Question

The article "Workaholism in Organizations: Gender Differences" (Sex Roles [1999]: \(333-346\) ) gave the following data on 1996 income (in Canadian dollars) for random samples of male and female MBA graduates from a particular Canadian business school: \begin{tabular}{lccc} & \(\boldsymbol{n}\) & \(\boldsymbol{x}\) & \(\boldsymbol{s}\) \\ \hline Males & 258 & \(\$ 133,442\) & \(\$ 131,090\) \\ Females & 233 & \(\$ 105,156\) & \(\$ 98,525\) \\ \hline \end{tabular} a. For what significance levels would you conclude that the mean salary of female MBA graduates of this business school is above \(\$ 100,000\) ? b.

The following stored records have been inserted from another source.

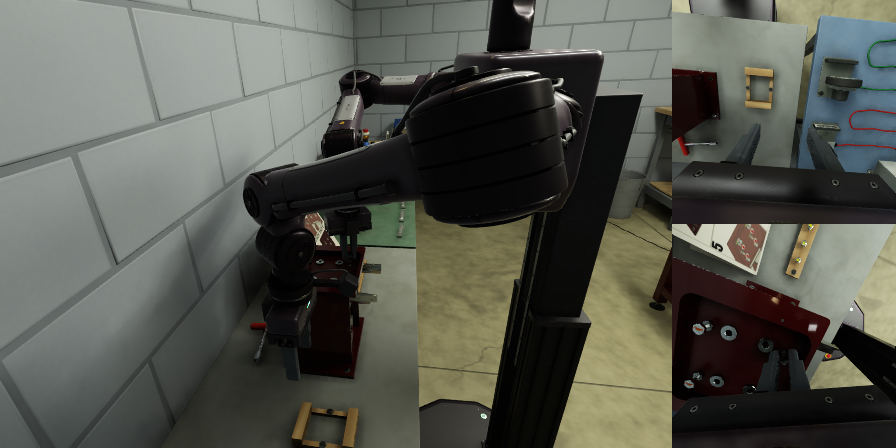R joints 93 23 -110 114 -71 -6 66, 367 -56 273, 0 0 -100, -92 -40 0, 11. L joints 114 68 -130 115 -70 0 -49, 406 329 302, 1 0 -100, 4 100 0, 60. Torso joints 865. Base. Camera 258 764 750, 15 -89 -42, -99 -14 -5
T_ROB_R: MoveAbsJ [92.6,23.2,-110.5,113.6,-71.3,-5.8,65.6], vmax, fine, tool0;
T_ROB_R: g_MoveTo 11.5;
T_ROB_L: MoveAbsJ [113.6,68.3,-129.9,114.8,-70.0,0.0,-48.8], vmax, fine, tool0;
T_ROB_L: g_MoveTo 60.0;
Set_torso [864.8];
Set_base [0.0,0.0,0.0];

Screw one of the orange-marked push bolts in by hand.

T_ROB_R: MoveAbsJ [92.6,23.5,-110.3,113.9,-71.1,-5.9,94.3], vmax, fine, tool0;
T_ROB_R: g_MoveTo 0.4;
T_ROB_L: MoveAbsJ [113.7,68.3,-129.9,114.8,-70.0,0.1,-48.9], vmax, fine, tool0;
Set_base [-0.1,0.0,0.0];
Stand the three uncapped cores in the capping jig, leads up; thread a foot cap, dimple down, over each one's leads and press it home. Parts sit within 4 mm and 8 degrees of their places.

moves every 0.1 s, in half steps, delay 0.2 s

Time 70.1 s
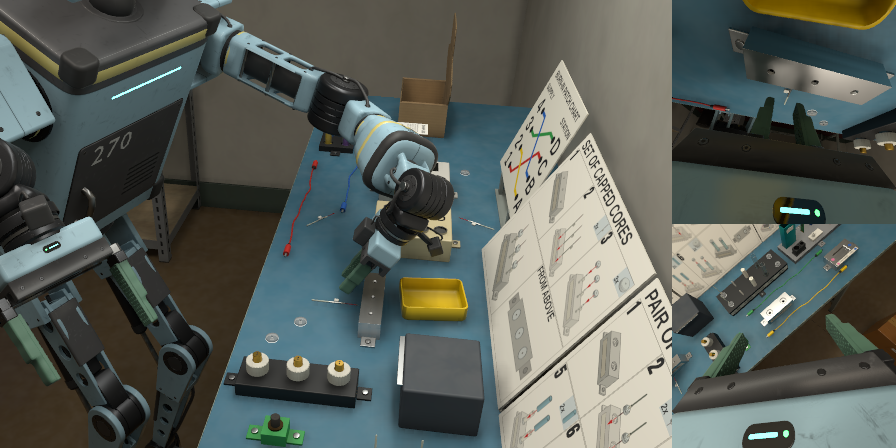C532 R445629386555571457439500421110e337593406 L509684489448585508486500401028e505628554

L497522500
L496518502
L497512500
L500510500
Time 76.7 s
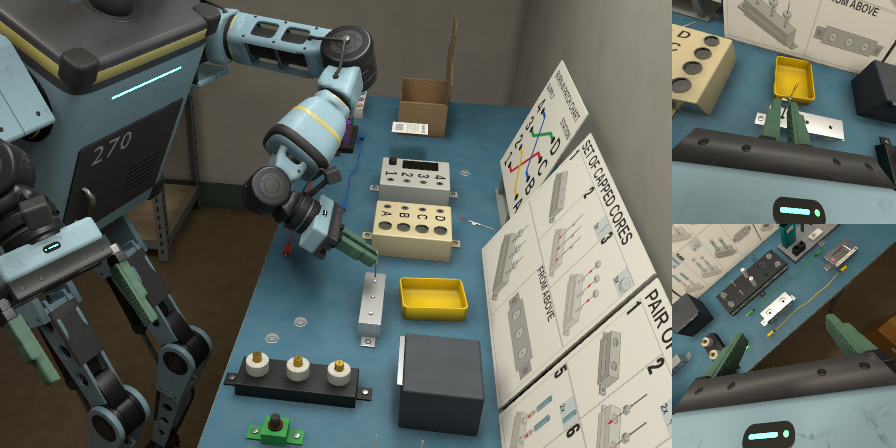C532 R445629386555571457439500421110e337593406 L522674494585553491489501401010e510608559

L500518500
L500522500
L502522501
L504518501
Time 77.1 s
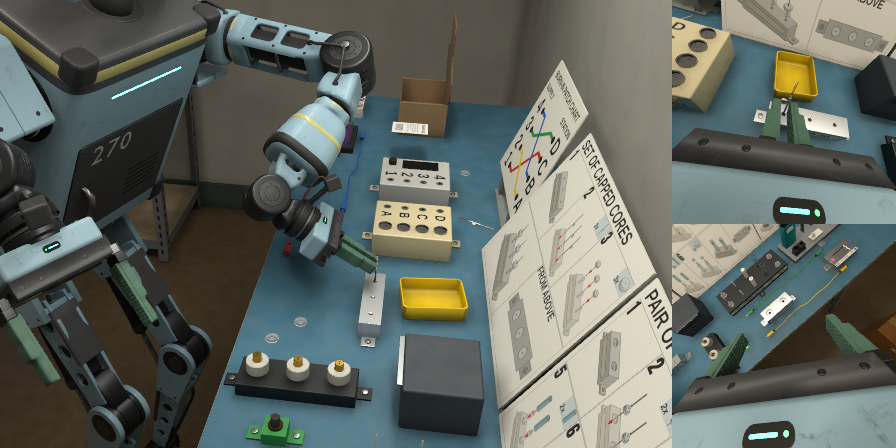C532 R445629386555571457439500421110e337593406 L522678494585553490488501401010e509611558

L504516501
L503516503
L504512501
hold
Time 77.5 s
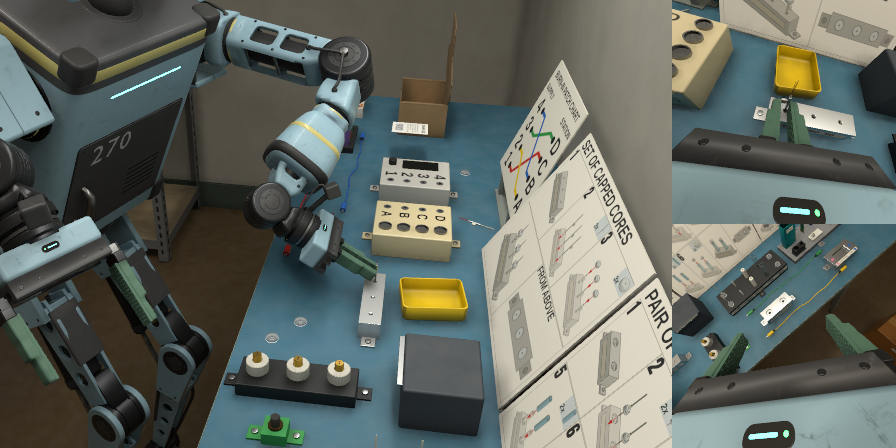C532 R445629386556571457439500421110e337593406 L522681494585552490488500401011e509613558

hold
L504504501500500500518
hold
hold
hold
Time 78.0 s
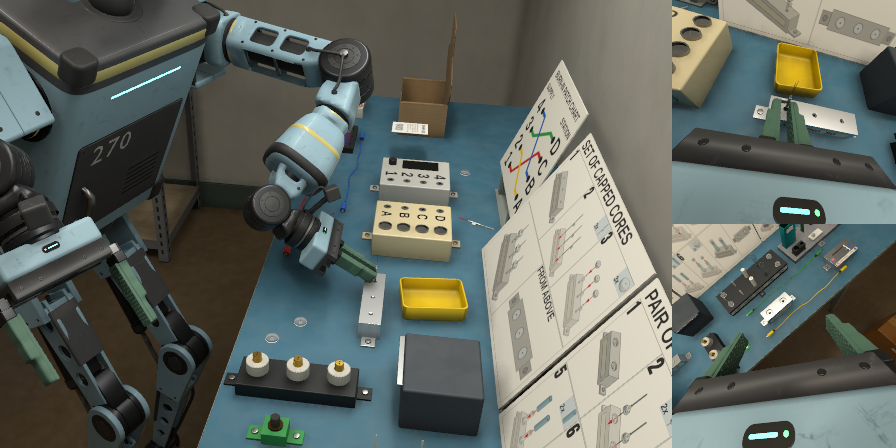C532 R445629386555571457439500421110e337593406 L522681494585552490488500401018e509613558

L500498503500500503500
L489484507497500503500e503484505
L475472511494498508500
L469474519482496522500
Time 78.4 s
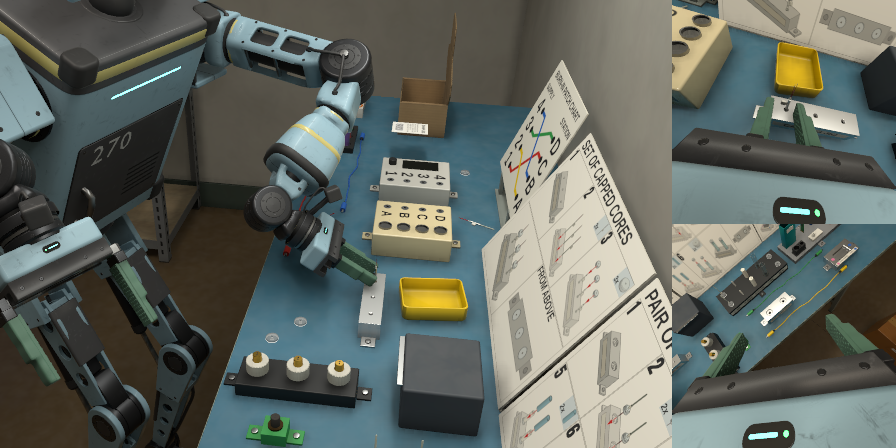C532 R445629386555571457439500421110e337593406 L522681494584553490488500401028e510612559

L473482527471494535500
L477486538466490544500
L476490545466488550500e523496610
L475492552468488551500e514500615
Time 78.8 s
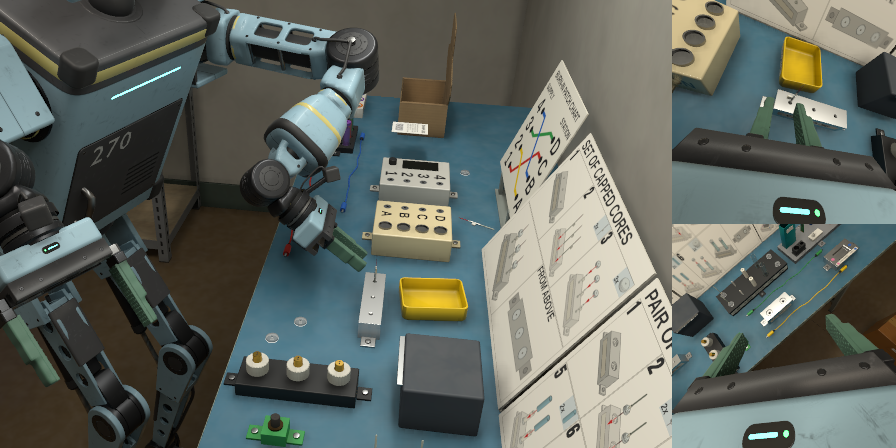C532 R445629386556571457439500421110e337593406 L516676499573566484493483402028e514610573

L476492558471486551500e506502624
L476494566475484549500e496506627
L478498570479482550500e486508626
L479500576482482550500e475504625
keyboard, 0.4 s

Is there convincing evidence that the mean salary for female MBA graduates of this business school is lower than the mean salary for the male graduates?

Short answer

The solutions to these questions depend on the computed p-values, which may be found using a standard distribution table or statistical software. For a, any significance level greater than this p-value would lead us to conclude that the mean salary of female MBA graduates is above $100,000. On part b, if the p-value is less than the significance level, there is convincing evidence that the mean salary of female MBA graduates of this business school is less than the mean salary of male MBA graduates.

Step-by-step solution

Formulate the Hypothesis for Part a

The null hypothesis (\(H_0\)) can be formulated as: The mean salary of female MBA graduates of this business school is equal to $100,000. The alternative hypothesis (\(H_1\)) is: The mean salary of female MBA graduates of this business school is above $100,000. Mathematically, \(H_0: \mu = \$100,000\) and \(H_1: \mu > \$100,000\).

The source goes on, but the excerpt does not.